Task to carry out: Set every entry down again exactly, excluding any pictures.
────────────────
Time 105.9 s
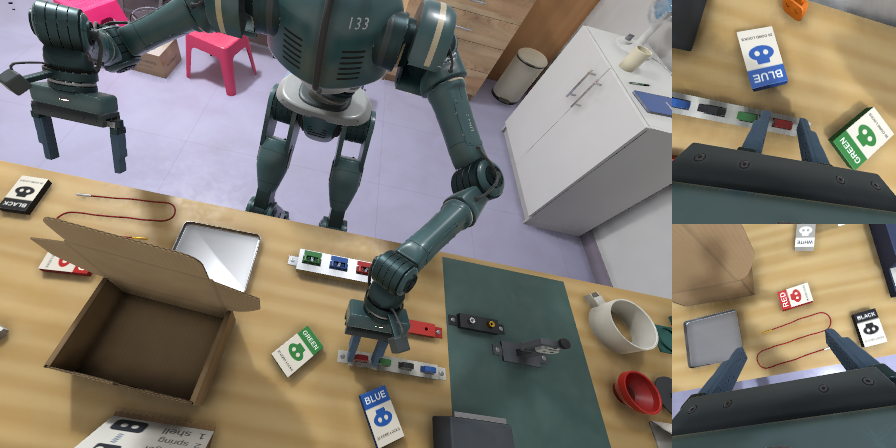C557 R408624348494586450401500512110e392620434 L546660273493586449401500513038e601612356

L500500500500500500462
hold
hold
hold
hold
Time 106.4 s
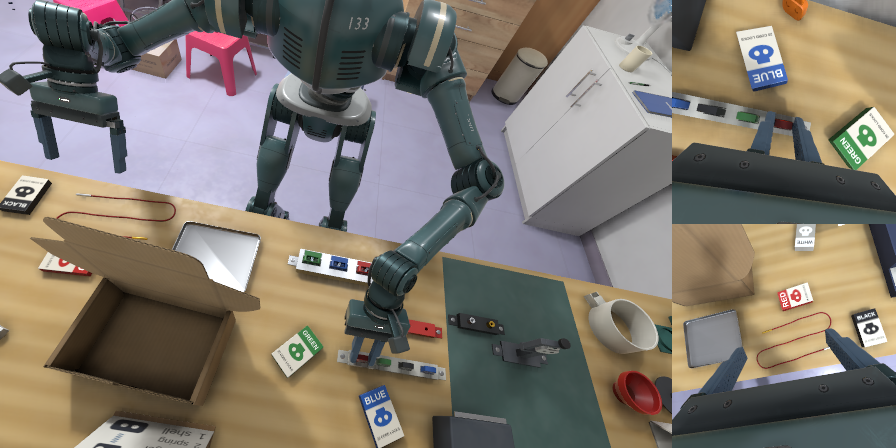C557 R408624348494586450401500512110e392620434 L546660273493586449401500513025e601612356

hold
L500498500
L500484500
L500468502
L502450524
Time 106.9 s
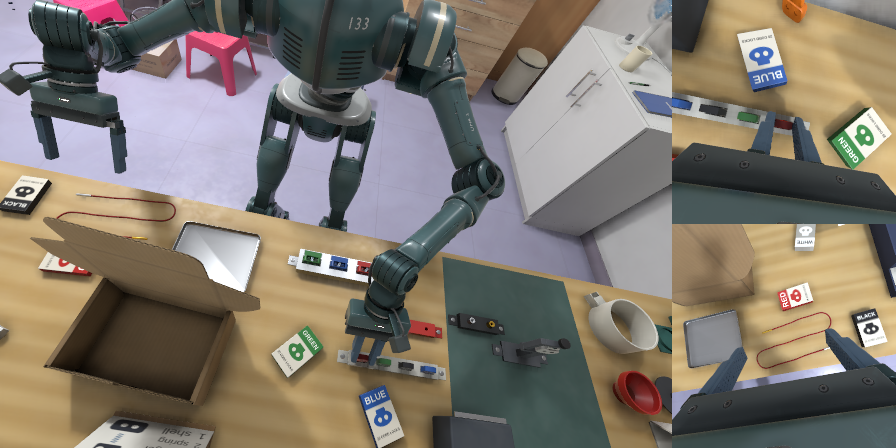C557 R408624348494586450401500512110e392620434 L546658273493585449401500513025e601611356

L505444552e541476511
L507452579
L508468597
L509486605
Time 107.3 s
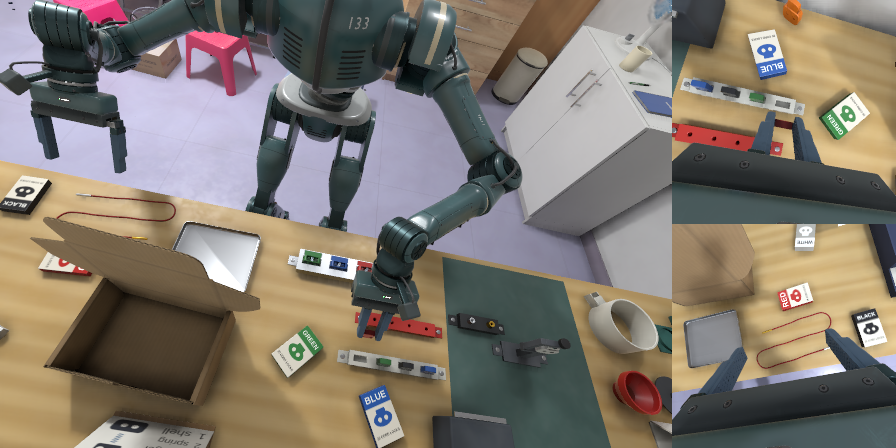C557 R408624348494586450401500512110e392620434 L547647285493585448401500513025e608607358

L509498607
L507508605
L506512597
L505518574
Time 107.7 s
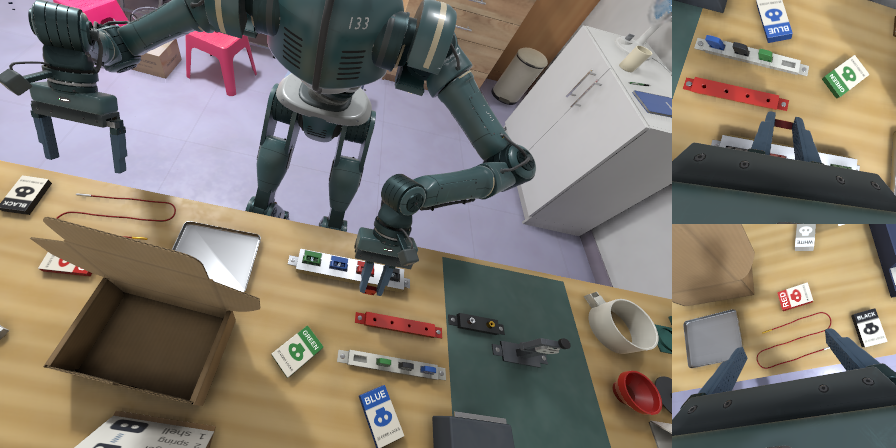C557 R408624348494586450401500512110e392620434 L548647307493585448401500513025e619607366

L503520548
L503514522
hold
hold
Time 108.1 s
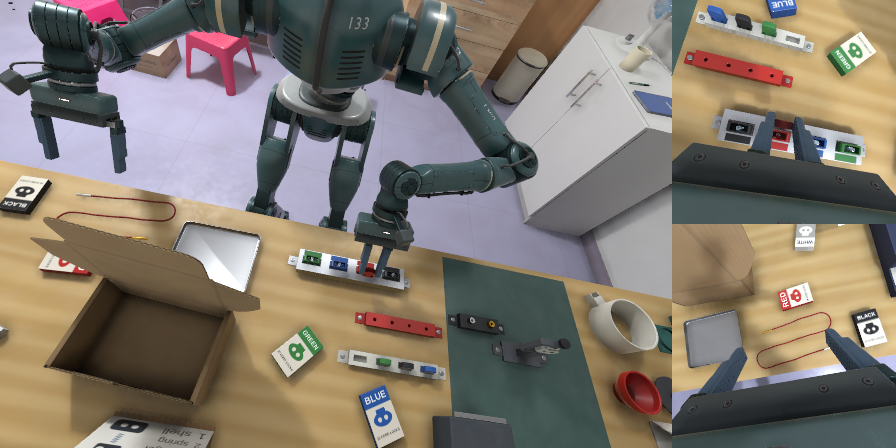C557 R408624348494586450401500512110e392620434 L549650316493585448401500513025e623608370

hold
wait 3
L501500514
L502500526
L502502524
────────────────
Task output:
Time 105.9 s
C557 R408624348494586450401500512110e392620434 L546660273493586449401500513038e601612356

L500500500500500500462
hold
hold
hold
hold
Time 106.4 s
C557 R408624348494586450401500512110e392620434 L546660273493586449401500513025e601612356

hold
L500498500
L500484500
L500468502
L502450524
Time 106.9 s
C557 R408624348494586450401500512110e392620434 L546658273493585449401500513025e601611356

L505444552e541476511
L507452579
L508468597
L509486605
Time 107.3 s
C557 R408624348494586450401500512110e392620434 L547647285493585448401500513025e608607358

L509498607
L507508605
L506512597
L505518574
Time 107.7 s
C557 R408624348494586450401500512110e392620434 L548647307493585448401500513025e619607366

L503520548
L503514522
hold
hold
Time 108.1 s
C557 R408624348494586450401500512110e392620434 L549650316493585448401500513025e623608370

hold
wait 3
L501500514
L502500526
L502502524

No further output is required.